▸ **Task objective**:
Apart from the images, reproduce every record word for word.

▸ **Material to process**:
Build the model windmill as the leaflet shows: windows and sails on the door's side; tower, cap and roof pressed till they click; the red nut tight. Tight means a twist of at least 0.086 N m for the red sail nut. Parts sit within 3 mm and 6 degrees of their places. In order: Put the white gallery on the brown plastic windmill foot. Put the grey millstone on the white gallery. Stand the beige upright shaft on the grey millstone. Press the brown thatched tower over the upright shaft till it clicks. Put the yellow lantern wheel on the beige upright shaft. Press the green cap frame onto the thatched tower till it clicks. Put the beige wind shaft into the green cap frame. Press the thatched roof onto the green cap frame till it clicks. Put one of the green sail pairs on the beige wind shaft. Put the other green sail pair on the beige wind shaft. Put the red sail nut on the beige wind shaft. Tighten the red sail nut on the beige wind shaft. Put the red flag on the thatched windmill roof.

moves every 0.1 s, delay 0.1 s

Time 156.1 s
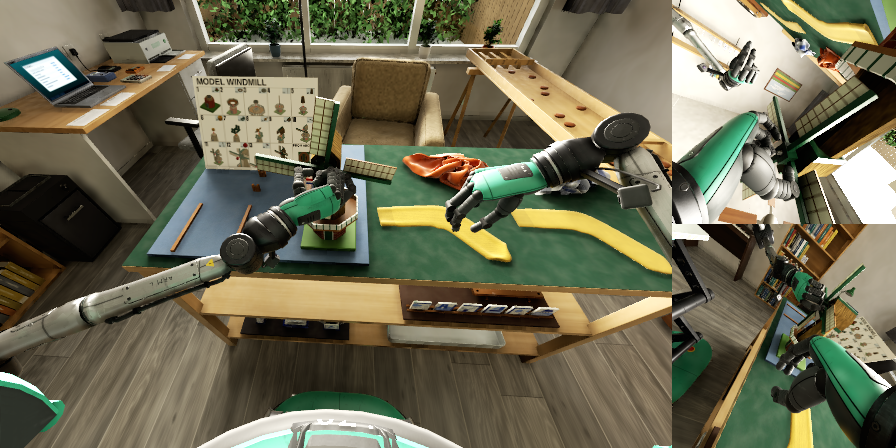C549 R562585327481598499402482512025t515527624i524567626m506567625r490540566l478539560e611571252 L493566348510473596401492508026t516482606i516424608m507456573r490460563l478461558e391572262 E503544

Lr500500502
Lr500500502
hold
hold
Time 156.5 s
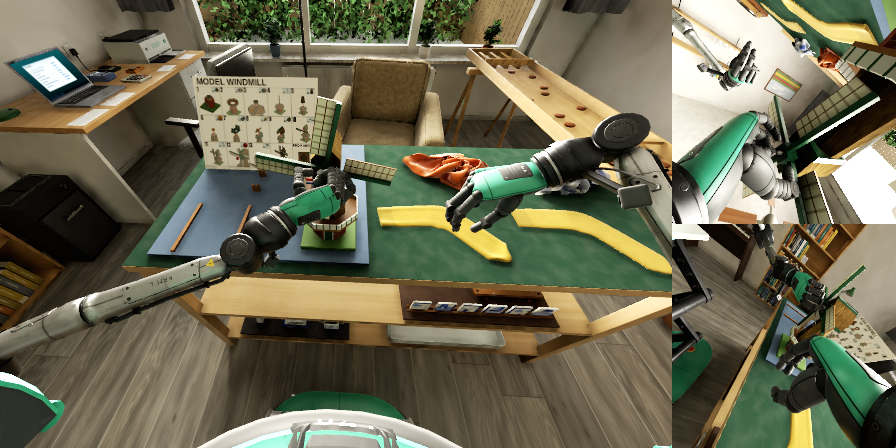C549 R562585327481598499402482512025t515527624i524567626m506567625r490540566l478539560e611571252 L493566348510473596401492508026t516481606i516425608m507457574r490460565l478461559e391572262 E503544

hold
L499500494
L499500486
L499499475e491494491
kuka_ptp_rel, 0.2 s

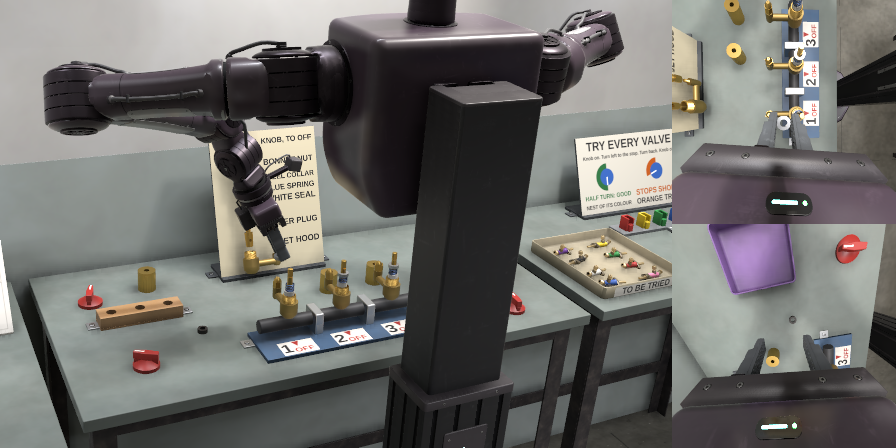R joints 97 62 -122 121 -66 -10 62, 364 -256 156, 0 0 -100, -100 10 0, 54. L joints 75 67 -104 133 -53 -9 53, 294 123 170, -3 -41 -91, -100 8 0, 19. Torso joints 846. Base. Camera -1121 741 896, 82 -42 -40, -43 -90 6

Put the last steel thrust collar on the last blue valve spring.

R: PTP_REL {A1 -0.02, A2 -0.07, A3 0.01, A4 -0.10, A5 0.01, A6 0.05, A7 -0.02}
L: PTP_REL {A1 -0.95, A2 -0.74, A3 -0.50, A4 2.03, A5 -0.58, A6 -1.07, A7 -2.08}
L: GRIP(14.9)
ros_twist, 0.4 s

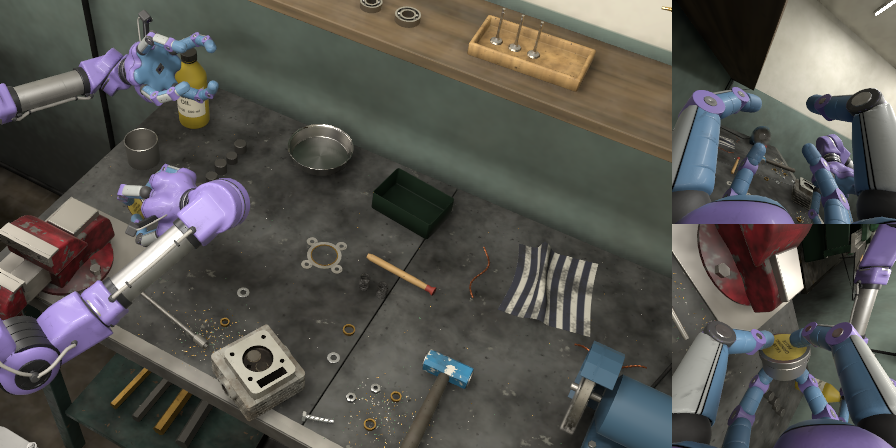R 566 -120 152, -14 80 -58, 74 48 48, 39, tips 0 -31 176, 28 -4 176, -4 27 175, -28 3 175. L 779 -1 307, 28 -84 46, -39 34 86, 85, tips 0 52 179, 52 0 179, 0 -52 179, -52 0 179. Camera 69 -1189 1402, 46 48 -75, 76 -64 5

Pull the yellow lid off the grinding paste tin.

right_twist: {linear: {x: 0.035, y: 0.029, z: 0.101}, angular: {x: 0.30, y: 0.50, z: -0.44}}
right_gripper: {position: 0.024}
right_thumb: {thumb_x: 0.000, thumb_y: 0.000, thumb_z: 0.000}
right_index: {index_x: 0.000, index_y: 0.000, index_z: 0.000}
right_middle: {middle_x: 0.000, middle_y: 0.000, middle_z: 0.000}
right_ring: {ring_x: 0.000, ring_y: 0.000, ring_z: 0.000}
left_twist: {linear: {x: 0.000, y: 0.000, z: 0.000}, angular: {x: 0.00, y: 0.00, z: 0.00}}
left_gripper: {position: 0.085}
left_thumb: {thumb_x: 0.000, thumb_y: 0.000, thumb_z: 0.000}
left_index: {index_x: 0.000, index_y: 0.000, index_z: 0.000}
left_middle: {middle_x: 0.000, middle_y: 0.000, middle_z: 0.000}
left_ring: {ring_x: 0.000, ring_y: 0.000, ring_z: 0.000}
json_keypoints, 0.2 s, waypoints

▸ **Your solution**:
Build the model windmill as the leaflet shows: windows and sails on the door's side; tower, cap and roof pressed till they click; the red nut tight. Tight means a twist of at least 0.086 N m for the red sail nut. Parts sit within 3 mm and 6 degrees of their places. In order: Put the white gallery on the brown plastic windmill foot. Put the grey millstone on the white gallery. Stand the beige upright shaft on the grey millstone. Press the brown thatched tower over the upright shaft till it clicks. Put the yellow lantern wheel on the beige upright shaft. Press the green cap frame onto the thatched tower till it clicks. Put the beige wind shaft into the green cap frame. Press the thatched roof onto the green cap frame till it clicks. Put one of the green sail pairs on the beige wind shaft. Put the other green sail pair on the beige wind shaft. Put the red sail nut on the beige wind shaft. Tighten the red sail nut on the beige wind shaft. Put the red flag on the thatched windmill roof.

moves every 0.1 s, delay 0.1 s

Time 156.1 s
C549 R562585327481598499402482512025t515527624i524567626m506567625r490540566l478539560e611571252 L493566348510473596401492508026t516482606i516424608m507456573r490460563l478461558e391572262 E503544

Lr500500502
Lr500500502
hold
hold
Time 156.5 s
C549 R562585327481598499402482512025t515527624i524567626m506567625r490540566l478539560e611571252 L493566348510473596401492508026t516481606i516425608m507457574r490460565l478461559e391572262 E503544

hold
L499500494
L499500486
L499499475e491494491
kuka_ptp_rel, 0.2 s

R joints 97 62 -122 121 -66 -10 62, 364 -256 156, 0 0 -100, -100 10 0, 54. L joints 75 67 -104 133 -53 -9 53, 294 123 170, -3 -41 -91, -100 8 0, 19. Torso joints 846. Base. Camera -1121 741 896, 82 -42 -40, -43 -90 6

Put the last steel thrust collar on the last blue valve spring.

R: PTP_REL {A1 -0.02, A2 -0.07, A3 0.01, A4 -0.10, A5 0.01, A6 0.05, A7 -0.02}
L: PTP_REL {A1 -0.95, A2 -0.74, A3 -0.50, A4 2.03, A5 -0.58, A6 -1.07, A7 -2.08}
L: GRIP(14.9)
ros_twist, 0.4 s

R 566 -120 152, -14 80 -58, 74 48 48, 39, tips 0 -31 176, 28 -4 176, -4 27 175, -28 3 175. L 779 -1 307, 28 -84 46, -39 34 86, 85, tips 0 52 179, 52 0 179, 0 -52 179, -52 0 179. Camera 69 -1189 1402, 46 48 -75, 76 -64 5

Pull the yellow lid off the grinding paste tin.

right_twist: {linear: {x: 0.035, y: 0.029, z: 0.101}, angular: {x: 0.30, y: 0.50, z: -0.44}}
right_gripper: {position: 0.024}
right_thumb: {thumb_x: 0.000, thumb_y: 0.000, thumb_z: 0.000}
right_index: {index_x: 0.000, index_y: 0.000, index_z: 0.000}
right_middle: {middle_x: 0.000, middle_y: 0.000, middle_z: 0.000}
right_ring: {ring_x: 0.000, ring_y: 0.000, ring_z: 0.000}
left_twist: {linear: {x: 0.000, y: 0.000, z: 0.000}, angular: {x: 0.00, y: 0.00, z: 0.00}}
left_gripper: {position: 0.085}
left_thumb: {thumb_x: 0.000, thumb_y: 0.000, thumb_z: 0.000}
left_index: {index_x: 0.000, index_y: 0.000, index_z: 0.000}
left_middle: {middle_x: 0.000, middle_y: 0.000, middle_z: 0.000}
left_ring: {ring_x: 0.000, ring_y: 0.000, ring_z: 0.000}
json_keypoints, 0.2 s, waypoints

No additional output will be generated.